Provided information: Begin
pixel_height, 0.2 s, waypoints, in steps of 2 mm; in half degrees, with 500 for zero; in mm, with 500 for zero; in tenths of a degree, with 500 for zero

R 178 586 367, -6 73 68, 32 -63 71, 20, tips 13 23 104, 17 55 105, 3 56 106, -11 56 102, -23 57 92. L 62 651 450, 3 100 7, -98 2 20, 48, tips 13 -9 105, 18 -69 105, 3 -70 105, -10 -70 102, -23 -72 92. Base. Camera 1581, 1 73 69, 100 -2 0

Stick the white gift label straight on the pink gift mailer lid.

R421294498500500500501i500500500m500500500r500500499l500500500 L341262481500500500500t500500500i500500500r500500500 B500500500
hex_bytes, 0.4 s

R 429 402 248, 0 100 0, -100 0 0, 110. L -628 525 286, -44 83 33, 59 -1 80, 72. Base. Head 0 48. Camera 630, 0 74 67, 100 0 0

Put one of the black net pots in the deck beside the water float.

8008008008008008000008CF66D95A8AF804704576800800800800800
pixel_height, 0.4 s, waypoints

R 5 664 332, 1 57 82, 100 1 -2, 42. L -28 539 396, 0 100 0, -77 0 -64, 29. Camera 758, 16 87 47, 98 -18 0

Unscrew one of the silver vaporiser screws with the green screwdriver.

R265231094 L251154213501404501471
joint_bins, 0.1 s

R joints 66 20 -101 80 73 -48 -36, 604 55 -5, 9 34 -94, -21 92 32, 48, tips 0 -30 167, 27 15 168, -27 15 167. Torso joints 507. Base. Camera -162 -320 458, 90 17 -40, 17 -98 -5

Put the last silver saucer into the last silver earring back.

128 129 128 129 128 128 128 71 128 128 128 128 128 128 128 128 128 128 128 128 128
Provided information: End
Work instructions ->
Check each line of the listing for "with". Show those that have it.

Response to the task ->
pixel_height, 0.2 s, waypoints, in steps of 2 mm; in half degrees, with 500 for zero; in mm, with 500 for zero; in tenths of a degree, with 500 for zero
Unscrew one of the silver vaporiser screws with the green screwdriver.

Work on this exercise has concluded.